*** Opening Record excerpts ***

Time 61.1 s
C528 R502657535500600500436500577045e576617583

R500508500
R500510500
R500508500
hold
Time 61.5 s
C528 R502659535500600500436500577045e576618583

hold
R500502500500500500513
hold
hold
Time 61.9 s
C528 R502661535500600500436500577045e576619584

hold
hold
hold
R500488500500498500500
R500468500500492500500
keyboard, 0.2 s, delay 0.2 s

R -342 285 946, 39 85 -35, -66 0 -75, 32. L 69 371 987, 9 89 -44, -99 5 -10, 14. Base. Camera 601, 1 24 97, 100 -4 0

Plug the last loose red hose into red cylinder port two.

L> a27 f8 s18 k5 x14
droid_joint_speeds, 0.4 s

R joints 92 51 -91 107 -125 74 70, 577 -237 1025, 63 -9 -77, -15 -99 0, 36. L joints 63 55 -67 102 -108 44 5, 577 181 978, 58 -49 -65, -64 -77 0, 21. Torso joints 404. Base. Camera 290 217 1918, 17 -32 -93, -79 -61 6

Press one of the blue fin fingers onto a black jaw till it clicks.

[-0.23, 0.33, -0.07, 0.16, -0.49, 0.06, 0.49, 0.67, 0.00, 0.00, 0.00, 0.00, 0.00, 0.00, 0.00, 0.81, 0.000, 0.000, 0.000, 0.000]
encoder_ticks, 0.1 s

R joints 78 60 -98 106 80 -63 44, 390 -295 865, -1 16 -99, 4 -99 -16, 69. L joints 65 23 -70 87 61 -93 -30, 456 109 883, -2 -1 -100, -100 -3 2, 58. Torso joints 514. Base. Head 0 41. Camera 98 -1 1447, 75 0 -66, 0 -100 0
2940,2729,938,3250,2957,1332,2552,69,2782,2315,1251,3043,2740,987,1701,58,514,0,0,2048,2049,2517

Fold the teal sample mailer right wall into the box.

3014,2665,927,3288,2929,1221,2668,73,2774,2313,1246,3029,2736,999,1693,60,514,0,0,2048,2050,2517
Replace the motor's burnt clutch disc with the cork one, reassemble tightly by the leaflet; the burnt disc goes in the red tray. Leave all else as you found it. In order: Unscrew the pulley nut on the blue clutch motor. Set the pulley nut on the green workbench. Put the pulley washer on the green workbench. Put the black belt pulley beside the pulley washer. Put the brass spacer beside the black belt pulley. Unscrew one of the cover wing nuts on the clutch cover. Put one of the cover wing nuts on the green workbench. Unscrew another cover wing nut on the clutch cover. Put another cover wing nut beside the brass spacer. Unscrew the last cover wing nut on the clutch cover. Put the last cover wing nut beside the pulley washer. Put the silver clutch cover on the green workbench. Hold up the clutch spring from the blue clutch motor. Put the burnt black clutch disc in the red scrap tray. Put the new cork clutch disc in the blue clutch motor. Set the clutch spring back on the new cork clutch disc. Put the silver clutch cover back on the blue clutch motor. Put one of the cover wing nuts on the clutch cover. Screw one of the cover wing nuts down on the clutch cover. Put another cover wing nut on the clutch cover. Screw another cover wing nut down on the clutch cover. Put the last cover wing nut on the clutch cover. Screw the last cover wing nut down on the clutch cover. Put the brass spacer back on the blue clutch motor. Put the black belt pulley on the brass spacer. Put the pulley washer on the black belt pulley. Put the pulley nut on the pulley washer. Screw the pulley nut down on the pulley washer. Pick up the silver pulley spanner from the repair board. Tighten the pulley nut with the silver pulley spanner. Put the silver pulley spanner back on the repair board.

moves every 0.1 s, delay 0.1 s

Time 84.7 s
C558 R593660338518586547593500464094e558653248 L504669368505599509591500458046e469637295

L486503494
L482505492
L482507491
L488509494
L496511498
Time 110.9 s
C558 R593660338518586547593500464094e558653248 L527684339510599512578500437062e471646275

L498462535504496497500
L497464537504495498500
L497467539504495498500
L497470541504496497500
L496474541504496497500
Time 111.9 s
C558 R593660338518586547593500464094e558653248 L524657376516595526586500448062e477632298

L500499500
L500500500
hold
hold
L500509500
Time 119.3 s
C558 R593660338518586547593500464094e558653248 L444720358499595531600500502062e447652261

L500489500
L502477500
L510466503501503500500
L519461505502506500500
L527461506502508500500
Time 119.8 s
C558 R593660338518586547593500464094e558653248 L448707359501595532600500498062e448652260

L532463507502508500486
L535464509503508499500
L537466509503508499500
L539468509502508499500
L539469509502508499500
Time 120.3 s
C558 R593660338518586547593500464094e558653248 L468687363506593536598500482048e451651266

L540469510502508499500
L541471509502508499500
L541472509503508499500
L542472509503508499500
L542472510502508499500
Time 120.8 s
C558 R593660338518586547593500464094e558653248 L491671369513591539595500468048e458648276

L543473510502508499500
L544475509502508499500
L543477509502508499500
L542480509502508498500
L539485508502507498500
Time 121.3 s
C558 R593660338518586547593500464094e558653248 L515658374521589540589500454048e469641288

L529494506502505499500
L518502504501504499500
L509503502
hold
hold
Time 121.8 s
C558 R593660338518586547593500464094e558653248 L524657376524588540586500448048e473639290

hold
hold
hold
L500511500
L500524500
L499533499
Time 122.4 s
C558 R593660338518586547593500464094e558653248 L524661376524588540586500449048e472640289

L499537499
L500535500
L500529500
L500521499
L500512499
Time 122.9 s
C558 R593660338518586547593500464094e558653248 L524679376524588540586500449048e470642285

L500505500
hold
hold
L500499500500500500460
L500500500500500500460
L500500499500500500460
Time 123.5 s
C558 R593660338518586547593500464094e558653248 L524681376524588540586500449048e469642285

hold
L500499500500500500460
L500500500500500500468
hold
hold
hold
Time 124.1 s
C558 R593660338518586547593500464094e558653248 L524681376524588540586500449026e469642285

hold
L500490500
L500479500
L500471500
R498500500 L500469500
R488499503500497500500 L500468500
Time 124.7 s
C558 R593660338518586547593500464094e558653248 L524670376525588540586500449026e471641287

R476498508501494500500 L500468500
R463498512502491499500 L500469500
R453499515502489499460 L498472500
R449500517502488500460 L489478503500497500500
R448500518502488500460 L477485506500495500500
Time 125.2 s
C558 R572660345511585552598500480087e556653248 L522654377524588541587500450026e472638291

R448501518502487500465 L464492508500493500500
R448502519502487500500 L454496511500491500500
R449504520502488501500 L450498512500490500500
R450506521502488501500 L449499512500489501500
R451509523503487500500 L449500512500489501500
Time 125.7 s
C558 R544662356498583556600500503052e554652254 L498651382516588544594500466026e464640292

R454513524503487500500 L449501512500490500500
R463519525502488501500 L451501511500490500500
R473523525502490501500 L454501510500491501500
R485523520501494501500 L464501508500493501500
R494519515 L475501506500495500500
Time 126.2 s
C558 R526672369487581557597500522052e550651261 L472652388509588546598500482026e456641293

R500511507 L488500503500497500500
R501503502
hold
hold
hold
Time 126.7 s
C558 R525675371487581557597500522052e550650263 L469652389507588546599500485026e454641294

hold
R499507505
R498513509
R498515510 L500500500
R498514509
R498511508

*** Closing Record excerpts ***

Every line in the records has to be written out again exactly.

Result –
Time 61.1 s
C528 R502657535500600500436500577045e576617583

R500508500
R500510500
R500508500
hold
Time 61.5 s
C528 R502659535500600500436500577045e576618583

hold
R500502500500500500513
hold
hold
Time 61.9 s
C528 R502661535500600500436500577045e576619584

hold
hold
hold
R500488500500498500500
R500468500500492500500
keyboard, 0.2 s, delay 0.2 s

R -342 285 946, 39 85 -35, -66 0 -75, 32. L 69 371 987, 9 89 -44, -99 5 -10, 14. Base. Camera 601, 1 24 97, 100 -4 0

Plug the last loose red hose into red cylinder port two.

L> a27 f8 s18 k5 x14
droid_joint_speeds, 0.4 s

R joints 92 51 -91 107 -125 74 70, 577 -237 1025, 63 -9 -77, -15 -99 0, 36. L joints 63 55 -67 102 -108 44 5, 577 181 978, 58 -49 -65, -64 -77 0, 21. Torso joints 404. Base. Camera 290 217 1918, 17 -32 -93, -79 -61 6

Press one of the blue fin fingers onto a black jaw till it clicks.

[-0.23, 0.33, -0.07, 0.16, -0.49, 0.06, 0.49, 0.67, 0.00, 0.00, 0.00, 0.00, 0.00, 0.00, 0.00, 0.81, 0.000, 0.000, 0.000, 0.000]
encoder_ticks, 0.1 s

R joints 78 60 -98 106 80 -63 44, 390 -295 865, -1 16 -99, 4 -99 -16, 69. L joints 65 23 -70 87 61 -93 -30, 456 109 883, -2 -1 -100, -100 -3 2, 58. Torso joints 514. Base. Head 0 41. Camera 98 -1 1447, 75 0 -66, 0 -100 0
2940,2729,938,3250,2957,1332,2552,69,2782,2315,1251,3043,2740,987,1701,58,514,0,0,2048,2049,2517

Fold the teal sample mailer right wall into the box.

3014,2665,927,3288,2929,1221,2668,73,2774,2313,1246,3029,2736,999,1693,60,514,0,0,2048,2050,2517
Replace the motor's burnt clutch disc with the cork one, reassemble tightly by the leaflet; the burnt disc goes in the red tray. Leave all else as you found it. In order: Unscrew the pulley nut on the blue clutch motor. Set the pulley nut on the green workbench. Put the pulley washer on the green workbench. Put the black belt pulley beside the pulley washer. Put the brass spacer beside the black belt pulley. Unscrew one of the cover wing nuts on the clutch cover. Put one of the cover wing nuts on the green workbench. Unscrew another cover wing nut on the clutch cover. Put another cover wing nut beside the brass spacer. Unscrew the last cover wing nut on the clutch cover. Put the last cover wing nut beside the pulley washer. Put the silver clutch cover on the green workbench. Hold up the clutch spring from the blue clutch motor. Put the burnt black clutch disc in the red scrap tray. Put the new cork clutch disc in the blue clutch motor. Set the clutch spring back on the new cork clutch disc. Put the silver clutch cover back on the blue clutch motor. Put one of the cover wing nuts on the clutch cover. Screw one of the cover wing nuts down on the clutch cover. Put another cover wing nut on the clutch cover. Screw another cover wing nut down on the clutch cover. Put the last cover wing nut on the clutch cover. Screw the last cover wing nut down on the clutch cover. Put the brass spacer back on the blue clutch motor. Put the black belt pulley on the brass spacer. Put the pulley washer on the black belt pulley. Put the pulley nut on the pulley washer. Screw the pulley nut down on the pulley washer. Pick up the silver pulley spanner from the repair board. Tighten the pulley nut with the silver pulley spanner. Put the silver pulley spanner back on the repair board.

moves every 0.1 s, delay 0.1 s

Time 84.7 s
C558 R593660338518586547593500464094e558653248 L504669368505599509591500458046e469637295

L486503494
L482505492
L482507491
L488509494
L496511498
Time 110.9 s
C558 R593660338518586547593500464094e558653248 L527684339510599512578500437062e471646275

L498462535504496497500
L497464537504495498500
L497467539504495498500
L497470541504496497500
L496474541504496497500
Time 111.9 s
C558 R593660338518586547593500464094e558653248 L524657376516595526586500448062e477632298

L500499500
L500500500
hold
hold
L500509500
Time 119.3 s
C558 R593660338518586547593500464094e558653248 L444720358499595531600500502062e447652261

L500489500
L502477500
L510466503501503500500
L519461505502506500500
L527461506502508500500
Time 119.8 s
C558 R593660338518586547593500464094e558653248 L448707359501595532600500498062e448652260

L532463507502508500486
L535464509503508499500
L537466509503508499500
L539468509502508499500
L539469509502508499500
Time 120.3 s
C558 R593660338518586547593500464094e558653248 L468687363506593536598500482048e451651266

L540469510502508499500
L541471509502508499500
L541472509503508499500
L542472509503508499500
L542472510502508499500
Time 120.8 s
C558 R593660338518586547593500464094e558653248 L491671369513591539595500468048e458648276

L543473510502508499500
L544475509502508499500
L543477509502508499500
L542480509502508498500
L539485508502507498500
Time 121.3 s
C558 R593660338518586547593500464094e558653248 L515658374521589540589500454048e469641288

L529494506502505499500
L518502504501504499500
L509503502
hold
hold
Time 121.8 s
C558 R593660338518586547593500464094e558653248 L524657376524588540586500448048e473639290

hold
hold
hold
L500511500
L500524500
L499533499
Time 122.4 s
C558 R593660338518586547593500464094e558653248 L524661376524588540586500449048e472640289

L499537499
L500535500
L500529500
L500521499
L500512499
Time 122.9 s
C558 R593660338518586547593500464094e558653248 L524679376524588540586500449048e470642285

L500505500
hold
hold
L500499500500500500460
L500500500500500500460
L500500499500500500460
Time 123.5 s
C558 R593660338518586547593500464094e558653248 L524681376524588540586500449048e469642285

hold
L500499500500500500460
L500500500500500500468
hold
hold
hold
Time 124.1 s
C558 R593660338518586547593500464094e558653248 L524681376524588540586500449026e469642285

hold
L500490500
L500479500
L500471500
R498500500 L500469500
R488499503500497500500 L500468500
Time 124.7 s
C558 R593660338518586547593500464094e558653248 L524670376525588540586500449026e471641287

R476498508501494500500 L500468500
R463498512502491499500 L500469500
R453499515502489499460 L498472500
R449500517502488500460 L489478503500497500500
R448500518502488500460 L477485506500495500500
Time 125.2 s
C558 R572660345511585552598500480087e556653248 L522654377524588541587500450026e472638291

R448501518502487500465 L464492508500493500500
R448502519502487500500 L454496511500491500500
R449504520502488501500 L450498512500490500500
R450506521502488501500 L449499512500489501500
R451509523503487500500 L449500512500489501500
Time 125.7 s
C558 R544662356498583556600500503052e554652254 L498651382516588544594500466026e464640292

R454513524503487500500 L449501512500490500500
R463519525502488501500 L451501511500490500500
R473523525502490501500 L454501510500491501500
R485523520501494501500 L464501508500493501500
R494519515 L475501506500495500500
Time 126.2 s
C558 R526672369487581557597500522052e550651261 L472652388509588546598500482026e456641293

R500511507 L488500503500497500500
R501503502
hold
hold
hold
Time 126.7 s
C558 R525675371487581557597500522052e550650263 L469652389507588546599500485026e454641294

hold
R499507505
R498513509
R498515510 L500500500
R498514509
R498511508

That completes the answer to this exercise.